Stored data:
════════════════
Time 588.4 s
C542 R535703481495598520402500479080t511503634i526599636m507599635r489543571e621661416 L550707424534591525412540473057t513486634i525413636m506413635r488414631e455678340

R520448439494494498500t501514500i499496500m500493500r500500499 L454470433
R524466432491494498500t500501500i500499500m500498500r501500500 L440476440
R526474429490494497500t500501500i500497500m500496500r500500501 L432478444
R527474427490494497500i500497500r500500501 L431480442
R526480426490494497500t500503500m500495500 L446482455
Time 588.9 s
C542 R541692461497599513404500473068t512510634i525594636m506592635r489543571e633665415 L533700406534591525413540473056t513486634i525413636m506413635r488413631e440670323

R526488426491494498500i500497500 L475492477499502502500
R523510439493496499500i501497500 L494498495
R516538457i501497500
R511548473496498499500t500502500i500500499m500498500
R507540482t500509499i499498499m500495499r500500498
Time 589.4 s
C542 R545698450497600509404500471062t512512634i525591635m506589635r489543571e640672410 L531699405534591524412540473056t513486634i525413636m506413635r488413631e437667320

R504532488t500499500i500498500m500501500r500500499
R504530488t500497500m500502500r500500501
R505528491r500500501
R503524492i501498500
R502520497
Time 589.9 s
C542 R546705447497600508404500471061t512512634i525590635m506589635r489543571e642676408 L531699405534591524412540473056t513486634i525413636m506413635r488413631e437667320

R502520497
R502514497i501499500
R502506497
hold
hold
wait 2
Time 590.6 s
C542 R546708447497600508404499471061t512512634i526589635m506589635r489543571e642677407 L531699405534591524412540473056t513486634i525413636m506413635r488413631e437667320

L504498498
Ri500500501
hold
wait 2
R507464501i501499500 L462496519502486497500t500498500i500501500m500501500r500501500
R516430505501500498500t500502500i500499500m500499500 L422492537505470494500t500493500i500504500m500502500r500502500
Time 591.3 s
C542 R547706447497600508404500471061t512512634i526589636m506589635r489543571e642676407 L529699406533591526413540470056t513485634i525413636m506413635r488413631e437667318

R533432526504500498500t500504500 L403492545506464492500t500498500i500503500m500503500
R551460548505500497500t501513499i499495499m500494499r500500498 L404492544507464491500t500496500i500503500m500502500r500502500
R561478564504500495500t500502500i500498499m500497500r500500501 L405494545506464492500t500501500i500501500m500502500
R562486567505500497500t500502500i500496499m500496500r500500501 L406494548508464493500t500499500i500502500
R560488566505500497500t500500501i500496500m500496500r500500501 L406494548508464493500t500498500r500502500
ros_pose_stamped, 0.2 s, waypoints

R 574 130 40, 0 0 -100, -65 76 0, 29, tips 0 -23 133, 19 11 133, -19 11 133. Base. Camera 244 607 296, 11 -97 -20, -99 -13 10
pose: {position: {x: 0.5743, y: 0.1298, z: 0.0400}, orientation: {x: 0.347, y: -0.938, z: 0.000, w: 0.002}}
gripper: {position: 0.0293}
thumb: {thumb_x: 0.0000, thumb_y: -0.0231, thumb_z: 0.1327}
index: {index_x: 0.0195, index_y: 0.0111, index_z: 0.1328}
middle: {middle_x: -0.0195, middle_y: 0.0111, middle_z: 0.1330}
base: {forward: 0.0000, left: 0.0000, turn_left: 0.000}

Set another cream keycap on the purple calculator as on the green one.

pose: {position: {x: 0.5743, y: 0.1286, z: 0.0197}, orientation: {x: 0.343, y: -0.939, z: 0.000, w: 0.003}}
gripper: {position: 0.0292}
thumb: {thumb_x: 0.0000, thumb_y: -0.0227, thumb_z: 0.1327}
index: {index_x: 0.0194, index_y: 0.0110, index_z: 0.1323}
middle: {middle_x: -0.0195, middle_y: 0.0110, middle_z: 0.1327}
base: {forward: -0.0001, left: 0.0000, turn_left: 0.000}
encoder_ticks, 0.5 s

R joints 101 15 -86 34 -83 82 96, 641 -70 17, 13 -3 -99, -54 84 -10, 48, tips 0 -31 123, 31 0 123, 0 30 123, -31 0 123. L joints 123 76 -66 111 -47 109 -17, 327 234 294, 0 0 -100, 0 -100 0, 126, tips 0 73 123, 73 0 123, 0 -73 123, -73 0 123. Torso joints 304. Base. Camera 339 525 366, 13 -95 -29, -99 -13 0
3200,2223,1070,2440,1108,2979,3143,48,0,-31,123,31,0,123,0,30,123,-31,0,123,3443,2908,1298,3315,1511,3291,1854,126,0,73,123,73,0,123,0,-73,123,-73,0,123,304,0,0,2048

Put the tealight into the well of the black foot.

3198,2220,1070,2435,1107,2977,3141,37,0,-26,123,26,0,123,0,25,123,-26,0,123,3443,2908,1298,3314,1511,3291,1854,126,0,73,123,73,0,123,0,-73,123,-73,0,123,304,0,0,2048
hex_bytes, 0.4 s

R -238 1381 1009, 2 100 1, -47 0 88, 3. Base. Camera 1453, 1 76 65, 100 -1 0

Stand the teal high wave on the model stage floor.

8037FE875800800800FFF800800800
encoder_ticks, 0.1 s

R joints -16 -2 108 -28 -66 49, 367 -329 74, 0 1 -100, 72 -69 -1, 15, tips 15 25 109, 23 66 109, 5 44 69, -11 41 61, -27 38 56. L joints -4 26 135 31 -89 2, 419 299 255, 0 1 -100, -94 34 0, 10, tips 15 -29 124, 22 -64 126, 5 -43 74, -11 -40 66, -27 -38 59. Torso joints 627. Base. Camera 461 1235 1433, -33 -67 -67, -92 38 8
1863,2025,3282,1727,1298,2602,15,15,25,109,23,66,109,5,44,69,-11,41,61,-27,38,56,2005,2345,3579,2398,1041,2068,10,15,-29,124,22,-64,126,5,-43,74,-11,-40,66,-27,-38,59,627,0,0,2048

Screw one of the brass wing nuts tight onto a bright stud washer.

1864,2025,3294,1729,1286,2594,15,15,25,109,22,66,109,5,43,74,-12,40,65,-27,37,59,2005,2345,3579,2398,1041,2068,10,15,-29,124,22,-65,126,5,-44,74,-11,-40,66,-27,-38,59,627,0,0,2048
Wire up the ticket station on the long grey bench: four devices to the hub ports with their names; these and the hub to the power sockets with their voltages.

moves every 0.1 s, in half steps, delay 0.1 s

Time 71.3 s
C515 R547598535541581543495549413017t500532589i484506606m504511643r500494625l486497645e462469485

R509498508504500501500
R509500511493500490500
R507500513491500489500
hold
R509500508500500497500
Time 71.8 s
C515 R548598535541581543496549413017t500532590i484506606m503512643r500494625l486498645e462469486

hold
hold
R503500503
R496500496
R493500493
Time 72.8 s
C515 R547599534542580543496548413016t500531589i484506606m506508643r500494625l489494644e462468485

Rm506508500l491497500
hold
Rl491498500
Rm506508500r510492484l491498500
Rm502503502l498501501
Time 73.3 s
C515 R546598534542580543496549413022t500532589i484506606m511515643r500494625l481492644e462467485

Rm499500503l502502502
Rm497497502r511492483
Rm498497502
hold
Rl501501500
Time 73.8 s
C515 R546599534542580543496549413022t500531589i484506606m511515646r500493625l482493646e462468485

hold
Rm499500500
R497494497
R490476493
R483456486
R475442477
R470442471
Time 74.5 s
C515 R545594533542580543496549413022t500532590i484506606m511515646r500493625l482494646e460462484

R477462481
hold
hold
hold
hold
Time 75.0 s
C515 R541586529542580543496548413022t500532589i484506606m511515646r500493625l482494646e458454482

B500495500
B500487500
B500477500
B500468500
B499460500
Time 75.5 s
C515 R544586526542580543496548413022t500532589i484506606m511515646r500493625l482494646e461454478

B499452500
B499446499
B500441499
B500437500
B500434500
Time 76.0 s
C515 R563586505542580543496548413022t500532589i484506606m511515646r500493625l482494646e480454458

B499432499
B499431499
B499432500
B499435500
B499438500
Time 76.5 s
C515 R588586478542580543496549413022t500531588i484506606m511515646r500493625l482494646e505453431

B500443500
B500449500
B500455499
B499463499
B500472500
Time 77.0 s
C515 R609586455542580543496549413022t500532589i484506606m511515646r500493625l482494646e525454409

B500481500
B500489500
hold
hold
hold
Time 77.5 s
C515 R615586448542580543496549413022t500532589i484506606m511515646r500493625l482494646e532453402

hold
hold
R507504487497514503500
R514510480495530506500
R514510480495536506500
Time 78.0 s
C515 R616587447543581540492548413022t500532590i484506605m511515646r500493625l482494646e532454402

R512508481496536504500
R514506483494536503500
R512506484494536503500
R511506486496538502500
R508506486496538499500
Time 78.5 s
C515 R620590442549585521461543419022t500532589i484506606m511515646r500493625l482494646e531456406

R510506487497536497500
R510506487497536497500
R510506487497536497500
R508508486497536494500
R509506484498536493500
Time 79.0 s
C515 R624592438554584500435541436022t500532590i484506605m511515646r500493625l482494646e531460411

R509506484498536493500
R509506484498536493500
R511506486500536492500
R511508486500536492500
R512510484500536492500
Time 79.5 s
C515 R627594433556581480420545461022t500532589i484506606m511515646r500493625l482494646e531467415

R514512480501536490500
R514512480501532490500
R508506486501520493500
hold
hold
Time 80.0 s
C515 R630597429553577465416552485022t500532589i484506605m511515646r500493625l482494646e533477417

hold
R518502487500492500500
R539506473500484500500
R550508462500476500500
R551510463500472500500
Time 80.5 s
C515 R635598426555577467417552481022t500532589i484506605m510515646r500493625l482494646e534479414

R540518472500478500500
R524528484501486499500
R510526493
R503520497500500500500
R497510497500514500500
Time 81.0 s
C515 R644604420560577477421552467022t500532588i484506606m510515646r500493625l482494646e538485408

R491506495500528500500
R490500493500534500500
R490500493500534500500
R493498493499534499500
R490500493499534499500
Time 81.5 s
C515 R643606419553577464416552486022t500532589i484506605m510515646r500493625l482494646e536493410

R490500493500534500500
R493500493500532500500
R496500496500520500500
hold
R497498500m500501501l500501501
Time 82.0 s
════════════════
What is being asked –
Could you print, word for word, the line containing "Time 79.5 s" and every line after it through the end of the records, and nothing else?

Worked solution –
Time 79.5 s
C515 R627594433556581480420545461022t500532589i484506606m511515646r500493625l482494646e531467415

R514512480501536490500
R514512480501532490500
R508506486501520493500
hold
hold
Time 80.0 s
C515 R630597429553577465416552485022t500532589i484506605m511515646r500493625l482494646e533477417

hold
R518502487500492500500
R539506473500484500500
R550508462500476500500
R551510463500472500500
Time 80.5 s
C515 R635598426555577467417552481022t500532589i484506605m510515646r500493625l482494646e534479414

R540518472500478500500
R524528484501486499500
R510526493
R503520497500500500500
R497510497500514500500
Time 81.0 s
C515 R644604420560577477421552467022t500532588i484506606m510515646r500493625l482494646e538485408

R491506495500528500500
R490500493500534500500
R490500493500534500500
R493498493499534499500
R490500493499534499500
Time 81.5 s
C515 R643606419553577464416552486022t500532589i484506605m510515646r500493625l482494646e536493410

R490500493500534500500
R493500493500532500500
R496500496500520500500
hold
R497498500m500501501l500501501
Time 82.0 s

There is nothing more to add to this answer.